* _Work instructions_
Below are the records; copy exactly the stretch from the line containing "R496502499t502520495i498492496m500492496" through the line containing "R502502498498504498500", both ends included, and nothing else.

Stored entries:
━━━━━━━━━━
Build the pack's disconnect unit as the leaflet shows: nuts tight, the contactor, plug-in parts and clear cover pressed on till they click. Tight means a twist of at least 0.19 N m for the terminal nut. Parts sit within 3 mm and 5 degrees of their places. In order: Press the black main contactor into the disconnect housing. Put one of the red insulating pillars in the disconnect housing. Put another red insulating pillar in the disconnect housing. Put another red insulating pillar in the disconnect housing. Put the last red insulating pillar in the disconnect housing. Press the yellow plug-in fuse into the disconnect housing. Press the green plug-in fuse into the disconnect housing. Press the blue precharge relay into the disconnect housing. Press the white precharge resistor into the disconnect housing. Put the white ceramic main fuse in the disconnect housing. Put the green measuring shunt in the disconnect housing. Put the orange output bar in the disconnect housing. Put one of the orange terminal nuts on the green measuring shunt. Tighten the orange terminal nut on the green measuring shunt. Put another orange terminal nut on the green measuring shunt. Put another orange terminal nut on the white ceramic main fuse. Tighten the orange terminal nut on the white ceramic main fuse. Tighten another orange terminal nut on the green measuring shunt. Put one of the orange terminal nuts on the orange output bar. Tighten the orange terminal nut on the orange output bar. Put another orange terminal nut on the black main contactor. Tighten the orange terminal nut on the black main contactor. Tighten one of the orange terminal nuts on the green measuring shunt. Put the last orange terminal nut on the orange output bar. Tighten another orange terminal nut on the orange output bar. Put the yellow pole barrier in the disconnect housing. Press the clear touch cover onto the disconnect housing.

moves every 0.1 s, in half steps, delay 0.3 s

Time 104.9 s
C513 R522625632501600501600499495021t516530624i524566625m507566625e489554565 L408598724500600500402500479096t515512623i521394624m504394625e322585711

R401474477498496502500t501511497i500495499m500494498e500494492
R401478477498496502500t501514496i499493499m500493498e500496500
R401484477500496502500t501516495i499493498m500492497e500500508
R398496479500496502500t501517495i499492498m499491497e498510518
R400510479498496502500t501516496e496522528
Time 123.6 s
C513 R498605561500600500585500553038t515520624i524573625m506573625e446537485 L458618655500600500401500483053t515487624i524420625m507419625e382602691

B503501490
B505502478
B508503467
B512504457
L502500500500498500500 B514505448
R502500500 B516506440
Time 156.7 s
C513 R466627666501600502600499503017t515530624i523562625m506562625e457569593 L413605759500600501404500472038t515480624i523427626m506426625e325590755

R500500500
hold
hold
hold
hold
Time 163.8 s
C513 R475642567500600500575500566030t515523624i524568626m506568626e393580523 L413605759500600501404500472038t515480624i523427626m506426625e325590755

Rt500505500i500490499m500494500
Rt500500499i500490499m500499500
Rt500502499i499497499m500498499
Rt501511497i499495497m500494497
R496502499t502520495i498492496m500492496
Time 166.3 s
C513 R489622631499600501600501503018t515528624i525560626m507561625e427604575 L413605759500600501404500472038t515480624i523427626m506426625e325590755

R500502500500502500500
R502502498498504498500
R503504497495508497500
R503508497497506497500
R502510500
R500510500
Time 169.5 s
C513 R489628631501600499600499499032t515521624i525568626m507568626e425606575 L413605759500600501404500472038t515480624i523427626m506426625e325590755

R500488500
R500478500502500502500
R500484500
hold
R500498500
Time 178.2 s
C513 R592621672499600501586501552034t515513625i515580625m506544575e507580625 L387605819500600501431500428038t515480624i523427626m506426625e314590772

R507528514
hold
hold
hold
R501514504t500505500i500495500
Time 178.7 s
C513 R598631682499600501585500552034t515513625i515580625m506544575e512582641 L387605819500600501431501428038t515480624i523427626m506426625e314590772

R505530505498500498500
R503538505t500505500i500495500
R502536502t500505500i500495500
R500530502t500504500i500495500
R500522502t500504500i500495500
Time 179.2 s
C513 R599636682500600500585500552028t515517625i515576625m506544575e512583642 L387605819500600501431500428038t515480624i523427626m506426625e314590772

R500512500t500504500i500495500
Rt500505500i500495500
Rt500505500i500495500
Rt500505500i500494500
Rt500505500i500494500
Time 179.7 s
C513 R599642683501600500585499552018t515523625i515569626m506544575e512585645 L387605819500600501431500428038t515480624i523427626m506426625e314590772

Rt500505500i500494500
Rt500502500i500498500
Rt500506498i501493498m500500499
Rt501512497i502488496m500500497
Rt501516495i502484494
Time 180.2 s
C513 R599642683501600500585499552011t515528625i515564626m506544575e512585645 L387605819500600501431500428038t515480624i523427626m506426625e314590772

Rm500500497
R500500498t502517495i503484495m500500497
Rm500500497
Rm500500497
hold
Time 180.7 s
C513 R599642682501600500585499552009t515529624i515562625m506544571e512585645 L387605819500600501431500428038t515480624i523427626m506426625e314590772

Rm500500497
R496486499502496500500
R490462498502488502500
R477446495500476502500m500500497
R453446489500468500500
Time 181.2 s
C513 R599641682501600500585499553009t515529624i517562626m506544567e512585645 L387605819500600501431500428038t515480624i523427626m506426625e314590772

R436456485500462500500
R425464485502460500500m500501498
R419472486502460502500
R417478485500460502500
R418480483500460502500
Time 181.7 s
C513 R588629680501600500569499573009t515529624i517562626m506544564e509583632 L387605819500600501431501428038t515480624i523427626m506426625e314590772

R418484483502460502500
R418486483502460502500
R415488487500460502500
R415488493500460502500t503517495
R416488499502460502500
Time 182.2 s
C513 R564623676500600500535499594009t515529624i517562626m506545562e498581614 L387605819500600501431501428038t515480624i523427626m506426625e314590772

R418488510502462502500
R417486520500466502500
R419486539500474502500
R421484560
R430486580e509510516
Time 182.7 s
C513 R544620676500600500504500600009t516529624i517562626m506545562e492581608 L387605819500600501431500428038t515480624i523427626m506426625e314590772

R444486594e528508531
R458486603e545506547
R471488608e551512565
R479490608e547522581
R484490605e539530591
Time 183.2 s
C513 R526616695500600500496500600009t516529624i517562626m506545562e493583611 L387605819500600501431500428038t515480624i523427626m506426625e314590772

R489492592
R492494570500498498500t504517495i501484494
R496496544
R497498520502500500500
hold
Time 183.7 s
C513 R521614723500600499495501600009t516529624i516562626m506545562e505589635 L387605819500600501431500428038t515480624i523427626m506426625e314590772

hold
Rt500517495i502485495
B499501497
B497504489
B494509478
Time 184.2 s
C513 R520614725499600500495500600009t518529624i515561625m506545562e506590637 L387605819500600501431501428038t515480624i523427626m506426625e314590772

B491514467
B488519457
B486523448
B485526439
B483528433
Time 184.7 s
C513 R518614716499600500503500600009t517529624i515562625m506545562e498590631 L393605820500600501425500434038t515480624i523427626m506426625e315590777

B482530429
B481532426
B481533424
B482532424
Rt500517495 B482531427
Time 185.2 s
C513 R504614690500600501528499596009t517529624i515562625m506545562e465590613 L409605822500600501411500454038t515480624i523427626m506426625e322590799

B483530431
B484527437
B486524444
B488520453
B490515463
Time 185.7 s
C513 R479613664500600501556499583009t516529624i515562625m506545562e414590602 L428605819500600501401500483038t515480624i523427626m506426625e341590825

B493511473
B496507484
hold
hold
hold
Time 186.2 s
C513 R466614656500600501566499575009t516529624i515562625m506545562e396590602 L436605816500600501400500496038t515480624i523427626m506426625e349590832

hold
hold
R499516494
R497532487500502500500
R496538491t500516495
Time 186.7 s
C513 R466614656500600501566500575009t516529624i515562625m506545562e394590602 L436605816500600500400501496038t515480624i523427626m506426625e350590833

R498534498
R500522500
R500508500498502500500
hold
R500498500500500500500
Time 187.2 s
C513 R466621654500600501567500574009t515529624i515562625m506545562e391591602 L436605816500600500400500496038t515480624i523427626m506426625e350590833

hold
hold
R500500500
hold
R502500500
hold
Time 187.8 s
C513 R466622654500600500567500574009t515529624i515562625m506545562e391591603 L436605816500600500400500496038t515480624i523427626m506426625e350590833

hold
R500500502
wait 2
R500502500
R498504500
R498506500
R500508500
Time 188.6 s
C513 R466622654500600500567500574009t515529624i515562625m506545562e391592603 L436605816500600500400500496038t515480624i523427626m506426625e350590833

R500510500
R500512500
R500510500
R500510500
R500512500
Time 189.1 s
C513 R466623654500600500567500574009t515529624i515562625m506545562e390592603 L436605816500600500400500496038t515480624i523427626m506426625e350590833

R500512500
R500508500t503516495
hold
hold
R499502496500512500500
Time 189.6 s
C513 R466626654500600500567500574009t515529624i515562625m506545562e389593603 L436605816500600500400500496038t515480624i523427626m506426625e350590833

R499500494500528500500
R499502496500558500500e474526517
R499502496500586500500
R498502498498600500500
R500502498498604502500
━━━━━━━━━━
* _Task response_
R496502499t502520495i498492496m500492496
Time 166.3 s
C513 R489622631499600501600501503018t515528624i525560626m507561625e427604575 L413605759500600501404500472038t515480624i523427626m506426625e325590755

R500502500500502500500
R502502498498504498500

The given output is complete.